Manusia yang terjerumus masuk ke dalam jurang kemaksiatan
dan kegelapan yang telah diciptakan syetan itu karena mereka tidak memiliki
ilmu dan keimanan yang mudah digoyahkan. Serta tameng ketaqwaan yang kurang
ampuh untuk melindungi iman dalam diri. Salah satu dari penyebabnya karena
mereka tidak berilmu dan tidak mengamalkan ajaran yang telah diberikan Allah
dan RosulNya melalui Al-Qur’an dan Hadits-hadits Nabi sebagai pedoman.
Dalam mencari dan supaya dimudahkan jalannya haruslah
mengetahui cara-cara yang tepat dan semestinya dilakukan oleh seorang “Tholib",
sebagai seorang “pencari”. Maka sebagai seorang pencari itu harus
pandai-pandai dalam menemukan apa yang ia cari, yakni ilmu. Ketika sudah
menemukannya pun ia harus paham bagaimana ia akan menggunakan temuan dan hasil
pencariannya itu. Ilmu yang bermanfaat dan diamalkan kepada orang lain.
Sehingga dalam perjalanan dan berproses mencari ilmu itu
diperlukan pula petunjuk atau pedoman agar dimudahkan olehNya. Petunjuk dan
pedoman itu terdapat dalam sebuah kitab yang bernama Adabul ‘Alim Wal
Muta’allim, karya Hadrotus Syaikh Hasyim Asy’ari. Di dalam kitab ini
menjelaskan bagaimana ada-adab yang semestinya dilakukan seorang pencari ilmu
itu.
Saya sebagai seorang santri yang juga seorang mahasiswa, yang mana kedua status tadi pun sama-sama dinamakan sebagai seorang pencari ilmu. Hanya saja tempatnya berbeda. Di pesantren dan di universitas. Namun tidak menutup kemungkinan dan tidak membatasi untuk mempelajari etika atau adab yang ada dalam kitab Adabul ‘Alim Wal Muta’allim ini.

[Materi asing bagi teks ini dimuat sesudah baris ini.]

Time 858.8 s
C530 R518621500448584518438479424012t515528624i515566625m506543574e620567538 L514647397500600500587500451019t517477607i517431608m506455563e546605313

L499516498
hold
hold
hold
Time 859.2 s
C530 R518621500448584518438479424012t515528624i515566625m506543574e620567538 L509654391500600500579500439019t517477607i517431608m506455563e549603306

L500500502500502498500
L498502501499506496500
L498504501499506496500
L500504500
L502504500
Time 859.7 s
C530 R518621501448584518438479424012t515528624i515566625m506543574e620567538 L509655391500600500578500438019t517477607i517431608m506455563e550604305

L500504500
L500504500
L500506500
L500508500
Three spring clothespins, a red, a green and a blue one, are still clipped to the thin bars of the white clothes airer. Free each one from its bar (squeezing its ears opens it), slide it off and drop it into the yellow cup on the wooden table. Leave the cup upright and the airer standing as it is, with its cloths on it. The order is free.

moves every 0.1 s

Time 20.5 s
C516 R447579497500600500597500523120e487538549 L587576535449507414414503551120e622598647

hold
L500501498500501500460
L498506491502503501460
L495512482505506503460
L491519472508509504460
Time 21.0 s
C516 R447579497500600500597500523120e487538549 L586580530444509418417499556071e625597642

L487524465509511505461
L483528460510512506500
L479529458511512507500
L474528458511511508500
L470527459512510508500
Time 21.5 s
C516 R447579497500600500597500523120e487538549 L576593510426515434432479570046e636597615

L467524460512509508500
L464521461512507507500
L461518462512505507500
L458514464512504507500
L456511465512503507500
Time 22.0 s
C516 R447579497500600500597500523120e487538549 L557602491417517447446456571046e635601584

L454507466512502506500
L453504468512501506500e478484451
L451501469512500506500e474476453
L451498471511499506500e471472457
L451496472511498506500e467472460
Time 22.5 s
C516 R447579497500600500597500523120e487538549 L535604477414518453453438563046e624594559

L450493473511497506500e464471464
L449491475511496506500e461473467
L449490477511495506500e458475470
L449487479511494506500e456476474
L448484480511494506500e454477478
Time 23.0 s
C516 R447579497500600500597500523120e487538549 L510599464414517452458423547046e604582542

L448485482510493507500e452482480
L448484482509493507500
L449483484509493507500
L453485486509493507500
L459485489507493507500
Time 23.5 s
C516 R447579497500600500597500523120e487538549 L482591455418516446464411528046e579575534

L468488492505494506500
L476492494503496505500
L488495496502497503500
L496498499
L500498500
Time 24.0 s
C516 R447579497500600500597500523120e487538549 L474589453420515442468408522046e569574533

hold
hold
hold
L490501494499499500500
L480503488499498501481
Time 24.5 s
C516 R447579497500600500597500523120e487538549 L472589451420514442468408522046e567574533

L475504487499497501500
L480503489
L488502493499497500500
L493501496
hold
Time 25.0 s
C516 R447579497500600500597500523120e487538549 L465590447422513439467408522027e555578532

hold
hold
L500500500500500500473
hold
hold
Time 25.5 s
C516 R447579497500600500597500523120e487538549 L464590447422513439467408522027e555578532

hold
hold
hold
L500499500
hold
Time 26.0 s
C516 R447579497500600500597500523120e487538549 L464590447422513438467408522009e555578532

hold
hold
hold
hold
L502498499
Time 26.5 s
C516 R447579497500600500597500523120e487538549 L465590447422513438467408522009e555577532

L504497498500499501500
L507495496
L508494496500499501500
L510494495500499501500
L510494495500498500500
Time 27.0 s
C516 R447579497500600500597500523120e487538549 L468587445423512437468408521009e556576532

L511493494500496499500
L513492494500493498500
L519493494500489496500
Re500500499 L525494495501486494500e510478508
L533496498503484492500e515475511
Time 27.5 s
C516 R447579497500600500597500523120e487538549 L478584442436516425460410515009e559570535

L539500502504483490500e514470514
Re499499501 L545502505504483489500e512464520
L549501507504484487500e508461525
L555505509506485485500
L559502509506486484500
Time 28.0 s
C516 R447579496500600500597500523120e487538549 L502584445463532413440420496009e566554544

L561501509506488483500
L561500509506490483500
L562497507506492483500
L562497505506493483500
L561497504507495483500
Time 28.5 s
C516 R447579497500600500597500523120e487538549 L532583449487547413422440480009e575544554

Saya sebagai seorang santri yang juga seorang mahasiswa, yang mana kedua status tadi pun sama-sama dinamakan sebagai seorang pencari ilmu. Hanya saja tempatnya berbeda. Di pesantren dan di universitas. Namun tidak menutup kemungkinan dan tidak membatasi untuk mempelajari etika atau adab yang ada dalam kitab Adabul ‘Alim Wal Muta’allim ini.
Dalam bab
awal dijelaskan bahwasanya mencari ilmu itu adalah wajib bagi setiap mukmin
laki-laki maupun perempuan. Ilmu yang dimaksudkan di sini adalah ilmu yang
berkenaan dengan akherat, namun tak melulu harus mempelajari ilmu agama saja,
tetapi yang terpenting bagaimana semuanya dapat diniatkan dan aiarahkan kepada
hal-hal keakheratan. Diniatkan untuk ibadah.
Dari
sinilah mengapa saya selain nyantri dan juga kuliah di sebuah
universitas islam. Dengan nyantri pergaulan lebih terjaga, adab dan
etika juga masih diutanakan bila dibandingkan jika dahulu saya memutuskan untuk
tinggal di kos-kosan. Mungkin pergaulan saya tak seperti sekarang yang di
pesantren.
Pada bab
kedua diterangkan tentang adab seorang santri terhadap dirinya sendiri,
bagaimana niat mencari ilmu yang benar, bagaimana menata hati, dan lain-lain.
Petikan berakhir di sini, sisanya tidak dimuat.